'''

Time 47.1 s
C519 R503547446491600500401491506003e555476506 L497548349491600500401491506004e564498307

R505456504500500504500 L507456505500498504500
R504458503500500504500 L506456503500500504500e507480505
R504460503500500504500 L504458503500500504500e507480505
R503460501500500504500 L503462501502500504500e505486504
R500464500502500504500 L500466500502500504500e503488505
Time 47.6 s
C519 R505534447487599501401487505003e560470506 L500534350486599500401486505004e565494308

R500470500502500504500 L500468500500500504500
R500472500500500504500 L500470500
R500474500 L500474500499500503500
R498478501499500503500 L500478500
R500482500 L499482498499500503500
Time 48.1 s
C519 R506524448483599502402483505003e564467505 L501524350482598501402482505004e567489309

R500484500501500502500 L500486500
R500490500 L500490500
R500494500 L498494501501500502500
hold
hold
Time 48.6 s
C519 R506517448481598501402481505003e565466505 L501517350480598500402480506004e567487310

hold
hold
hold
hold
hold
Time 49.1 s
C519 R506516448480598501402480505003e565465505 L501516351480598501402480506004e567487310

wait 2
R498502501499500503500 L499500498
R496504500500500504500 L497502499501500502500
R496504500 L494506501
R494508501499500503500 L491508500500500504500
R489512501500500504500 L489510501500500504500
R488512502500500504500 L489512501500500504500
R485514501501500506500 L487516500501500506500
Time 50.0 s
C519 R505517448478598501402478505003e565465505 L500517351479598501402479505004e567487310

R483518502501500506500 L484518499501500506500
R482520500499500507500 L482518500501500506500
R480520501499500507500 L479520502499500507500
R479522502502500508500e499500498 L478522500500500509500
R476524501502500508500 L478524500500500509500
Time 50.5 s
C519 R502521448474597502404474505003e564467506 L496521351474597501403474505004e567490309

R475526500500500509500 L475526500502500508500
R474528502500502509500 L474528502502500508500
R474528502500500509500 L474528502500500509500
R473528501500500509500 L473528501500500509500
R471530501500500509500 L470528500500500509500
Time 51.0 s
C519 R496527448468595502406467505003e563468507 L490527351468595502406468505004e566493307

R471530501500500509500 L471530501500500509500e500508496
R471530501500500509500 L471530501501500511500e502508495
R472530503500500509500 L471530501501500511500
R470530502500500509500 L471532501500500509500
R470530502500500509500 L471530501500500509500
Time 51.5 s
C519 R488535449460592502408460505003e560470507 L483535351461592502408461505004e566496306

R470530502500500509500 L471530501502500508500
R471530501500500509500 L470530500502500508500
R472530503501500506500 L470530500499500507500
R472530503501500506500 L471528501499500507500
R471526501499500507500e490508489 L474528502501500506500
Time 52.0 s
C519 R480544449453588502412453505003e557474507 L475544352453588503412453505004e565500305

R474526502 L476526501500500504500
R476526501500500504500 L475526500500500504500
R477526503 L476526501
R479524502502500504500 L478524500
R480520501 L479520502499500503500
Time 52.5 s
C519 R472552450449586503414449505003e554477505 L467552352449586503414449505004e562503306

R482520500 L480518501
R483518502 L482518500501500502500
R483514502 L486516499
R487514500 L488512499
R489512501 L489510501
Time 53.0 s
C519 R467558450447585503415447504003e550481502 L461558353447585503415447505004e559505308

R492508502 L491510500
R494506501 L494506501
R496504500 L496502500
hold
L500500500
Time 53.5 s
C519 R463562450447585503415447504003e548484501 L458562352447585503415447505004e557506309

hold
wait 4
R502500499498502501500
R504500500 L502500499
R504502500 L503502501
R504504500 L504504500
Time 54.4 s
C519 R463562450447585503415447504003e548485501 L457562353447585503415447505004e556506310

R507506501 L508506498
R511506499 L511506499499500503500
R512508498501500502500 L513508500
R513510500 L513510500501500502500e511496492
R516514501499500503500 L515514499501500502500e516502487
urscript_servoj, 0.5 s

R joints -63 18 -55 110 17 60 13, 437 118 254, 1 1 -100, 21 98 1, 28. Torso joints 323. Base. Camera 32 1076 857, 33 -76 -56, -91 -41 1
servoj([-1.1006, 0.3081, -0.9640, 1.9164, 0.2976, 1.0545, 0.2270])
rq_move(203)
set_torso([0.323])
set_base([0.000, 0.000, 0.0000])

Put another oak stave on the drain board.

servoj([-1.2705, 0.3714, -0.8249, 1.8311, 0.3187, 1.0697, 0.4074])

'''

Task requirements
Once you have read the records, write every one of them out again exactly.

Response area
Time 47.1 s
C519 R503547446491600500401491506003e555476506 L497548349491600500401491506004e564498307

R505456504500500504500 L507456505500498504500
R504458503500500504500 L506456503500500504500e507480505
R504460503500500504500 L504458503500500504500e507480505
R503460501500500504500 L503462501502500504500e505486504
R500464500502500504500 L500466500502500504500e503488505
Time 47.6 s
C519 R505534447487599501401487505003e560470506 L500534350486599500401486505004e565494308

R500470500502500504500 L500468500500500504500
R500472500500500504500 L500470500
R500474500 L500474500499500503500
R498478501499500503500 L500478500
R500482500 L499482498499500503500
Time 48.1 s
C519 R506524448483599502402483505003e564467505 L501524350482598501402482505004e567489309

R500484500501500502500 L500486500
R500490500 L500490500
R500494500 L498494501501500502500
hold
hold
Time 48.6 s
C519 R506517448481598501402481505003e565466505 L501517350480598500402480506004e567487310

hold
hold
hold
hold
hold
Time 49.1 s
C519 R506516448480598501402480505003e565465505 L501516351480598501402480506004e567487310

wait 2
R498502501499500503500 L499500498
R496504500500500504500 L497502499501500502500
R496504500 L494506501
R494508501499500503500 L491508500500500504500
R489512501500500504500 L489510501500500504500
R488512502500500504500 L489512501500500504500
R485514501501500506500 L487516500501500506500
Time 50.0 s
C519 R505517448478598501402478505003e565465505 L500517351479598501402479505004e567487310

R483518502501500506500 L484518499501500506500
R482520500499500507500 L482518500501500506500
R480520501499500507500 L479520502499500507500
R479522502502500508500e499500498 L478522500500500509500
R476524501502500508500 L478524500500500509500
Time 50.5 s
C519 R502521448474597502404474505003e564467506 L496521351474597501403474505004e567490309

R475526500500500509500 L475526500502500508500
R474528502500502509500 L474528502502500508500
R474528502500500509500 L474528502500500509500
R473528501500500509500 L473528501500500509500
R471530501500500509500 L470528500500500509500
Time 51.0 s
C519 R496527448468595502406467505003e563468507 L490527351468595502406468505004e566493307

R471530501500500509500 L471530501500500509500e500508496
R471530501500500509500 L471530501501500511500e502508495
R472530503500500509500 L471530501501500511500
R470530502500500509500 L471532501500500509500
R470530502500500509500 L471530501500500509500
Time 51.5 s
C519 R488535449460592502408460505003e560470507 L483535351461592502408461505004e566496306

R470530502500500509500 L471530501502500508500
R471530501500500509500 L470530500502500508500
R472530503501500506500 L470530500499500507500
R472530503501500506500 L471528501499500507500
R471526501499500507500e490508489 L474528502501500506500
Time 52.0 s
C519 R480544449453588502412453505003e557474507 L475544352453588503412453505004e565500305

R474526502 L476526501500500504500
R476526501500500504500 L475526500500500504500
R477526503 L476526501
R479524502502500504500 L478524500
R480520501 L479520502499500503500
Time 52.5 s
C519 R472552450449586503414449505003e554477505 L467552352449586503414449505004e562503306

R482520500 L480518501
R483518502 L482518500501500502500
R483514502 L486516499
R487514500 L488512499
R489512501 L489510501
Time 53.0 s
C519 R467558450447585503415447504003e550481502 L461558353447585503415447505004e559505308

R492508502 L491510500
R494506501 L494506501
R496504500 L496502500
hold
L500500500
Time 53.5 s
C519 R463562450447585503415447504003e548484501 L458562352447585503415447505004e557506309

hold
wait 4
R502500499498502501500
R504500500 L502500499
R504502500 L503502501
R504504500 L504504500
Time 54.4 s
C519 R463562450447585503415447504003e548485501 L457562353447585503415447505004e556506310

R507506501 L508506498
R511506499 L511506499499500503500
R512508498501500502500 L513508500
R513510500 L513510500501500502500e511496492
R516514501499500503500 L515514499501500502500e516502487
urscript_servoj, 0.5 s

R joints -63 18 -55 110 17 60 13, 437 118 254, 1 1 -100, 21 98 1, 28. Torso joints 323. Base. Camera 32 1076 857, 33 -76 -56, -91 -41 1
servoj([-1.1006, 0.3081, -0.9640, 1.9164, 0.2976, 1.0545, 0.2270])
rq_move(203)
set_torso([0.323])
set_base([0.000, 0.000, 0.0000])

Put another oak stave on the drain board.

servoj([-1.2705, 0.3714, -0.8249, 1.8311, 0.3187, 1.0697, 0.4074])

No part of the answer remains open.